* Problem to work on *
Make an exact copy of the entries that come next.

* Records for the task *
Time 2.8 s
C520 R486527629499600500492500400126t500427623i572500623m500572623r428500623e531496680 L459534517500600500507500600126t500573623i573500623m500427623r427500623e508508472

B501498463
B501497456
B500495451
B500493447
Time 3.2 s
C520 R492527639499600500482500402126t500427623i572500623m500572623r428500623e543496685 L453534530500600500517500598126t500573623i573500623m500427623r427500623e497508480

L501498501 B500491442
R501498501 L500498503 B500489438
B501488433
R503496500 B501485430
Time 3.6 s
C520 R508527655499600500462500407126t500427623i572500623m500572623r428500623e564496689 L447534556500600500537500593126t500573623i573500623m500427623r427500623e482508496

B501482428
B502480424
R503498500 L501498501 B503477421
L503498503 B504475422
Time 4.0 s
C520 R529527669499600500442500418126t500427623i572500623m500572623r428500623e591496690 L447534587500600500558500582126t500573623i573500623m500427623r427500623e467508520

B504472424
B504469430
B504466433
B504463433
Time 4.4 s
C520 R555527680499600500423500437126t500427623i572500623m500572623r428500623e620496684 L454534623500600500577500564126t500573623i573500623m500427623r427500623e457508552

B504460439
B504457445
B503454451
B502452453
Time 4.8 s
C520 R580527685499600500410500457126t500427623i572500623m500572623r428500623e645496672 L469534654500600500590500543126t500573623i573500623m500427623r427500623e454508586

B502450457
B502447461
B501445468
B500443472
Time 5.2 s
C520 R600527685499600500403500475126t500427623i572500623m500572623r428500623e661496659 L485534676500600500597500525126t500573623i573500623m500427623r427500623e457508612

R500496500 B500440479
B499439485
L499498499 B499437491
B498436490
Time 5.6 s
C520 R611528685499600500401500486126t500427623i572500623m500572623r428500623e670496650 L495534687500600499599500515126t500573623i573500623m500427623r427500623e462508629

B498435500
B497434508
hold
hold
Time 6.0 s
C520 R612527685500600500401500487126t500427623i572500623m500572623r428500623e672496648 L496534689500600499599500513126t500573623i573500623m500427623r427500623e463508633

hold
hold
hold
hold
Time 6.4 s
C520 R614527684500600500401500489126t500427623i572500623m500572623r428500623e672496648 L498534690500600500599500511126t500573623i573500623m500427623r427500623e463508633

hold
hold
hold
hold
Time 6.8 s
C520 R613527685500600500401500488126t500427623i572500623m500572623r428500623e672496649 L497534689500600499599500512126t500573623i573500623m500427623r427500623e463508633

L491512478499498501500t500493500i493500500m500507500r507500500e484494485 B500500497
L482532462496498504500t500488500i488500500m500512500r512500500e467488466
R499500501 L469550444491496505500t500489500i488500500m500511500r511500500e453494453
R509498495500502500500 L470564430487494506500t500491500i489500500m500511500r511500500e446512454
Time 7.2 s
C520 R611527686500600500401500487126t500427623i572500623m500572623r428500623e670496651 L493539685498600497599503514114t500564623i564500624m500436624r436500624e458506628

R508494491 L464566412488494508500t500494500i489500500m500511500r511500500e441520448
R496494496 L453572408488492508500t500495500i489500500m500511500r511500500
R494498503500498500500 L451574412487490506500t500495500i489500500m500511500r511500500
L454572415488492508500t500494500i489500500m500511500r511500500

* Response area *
Time 2.8 s
C520 R486527629499600500492500400126t500427623i572500623m500572623r428500623e531496680 L459534517500600500507500600126t500573623i573500623m500427623r427500623e508508472

B501498463
B501497456
B500495451
B500493447
Time 3.2 s
C520 R492527639499600500482500402126t500427623i572500623m500572623r428500623e543496685 L453534530500600500517500598126t500573623i573500623m500427623r427500623e497508480

L501498501 B500491442
R501498501 L500498503 B500489438
B501488433
R503496500 B501485430
Time 3.6 s
C520 R508527655499600500462500407126t500427623i572500623m500572623r428500623e564496689 L447534556500600500537500593126t500573623i573500623m500427623r427500623e482508496

B501482428
B502480424
R503498500 L501498501 B503477421
L503498503 B504475422
Time 4.0 s
C520 R529527669499600500442500418126t500427623i572500623m500572623r428500623e591496690 L447534587500600500558500582126t500573623i573500623m500427623r427500623e467508520

B504472424
B504469430
B504466433
B504463433
Time 4.4 s
C520 R555527680499600500423500437126t500427623i572500623m500572623r428500623e620496684 L454534623500600500577500564126t500573623i573500623m500427623r427500623e457508552

B504460439
B504457445
B503454451
B502452453
Time 4.8 s
C520 R580527685499600500410500457126t500427623i572500623m500572623r428500623e645496672 L469534654500600500590500543126t500573623i573500623m500427623r427500623e454508586

B502450457
B502447461
B501445468
B500443472
Time 5.2 s
C520 R600527685499600500403500475126t500427623i572500623m500572623r428500623e661496659 L485534676500600500597500525126t500573623i573500623m500427623r427500623e457508612

R500496500 B500440479
B499439485
L499498499 B499437491
B498436490
Time 5.6 s
C520 R611528685499600500401500486126t500427623i572500623m500572623r428500623e670496650 L495534687500600499599500515126t500573623i573500623m500427623r427500623e462508629

B498435500
B497434508
hold
hold
Time 6.0 s
C520 R612527685500600500401500487126t500427623i572500623m500572623r428500623e672496648 L496534689500600499599500513126t500573623i573500623m500427623r427500623e463508633

hold
hold
hold
hold
Time 6.4 s
C520 R614527684500600500401500489126t500427623i572500623m500572623r428500623e672496648 L498534690500600500599500511126t500573623i573500623m500427623r427500623e463508633

hold
hold
hold
hold
Time 6.8 s
C520 R613527685500600500401500488126t500427623i572500623m500572623r428500623e672496649 L497534689500600499599500512126t500573623i573500623m500427623r427500623e463508633

L491512478499498501500t500493500i493500500m500507500r507500500e484494485 B500500497
L482532462496498504500t500488500i488500500m500512500r512500500e467488466
R499500501 L469550444491496505500t500489500i488500500m500511500r511500500e453494453
R509498495500502500500 L470564430487494506500t500491500i489500500m500511500r511500500e446512454
Time 7.2 s
C520 R611527686500600500401500487126t500427623i572500623m500572623r428500623e670496651 L493539685498600497599503514114t500564623i564500624m500436624r436500624e458506628

R508494491 L464566412488494508500t500494500i489500500m500511500r511500500e441520448
R496494496 L453572408488492508500t500495500i489500500m500511500r511500500
R494498503500498500500 L451574412487490506500t500495500i489500500m500511500r511500500
L454572415488492508500t500494500i489500500m500511500r511500500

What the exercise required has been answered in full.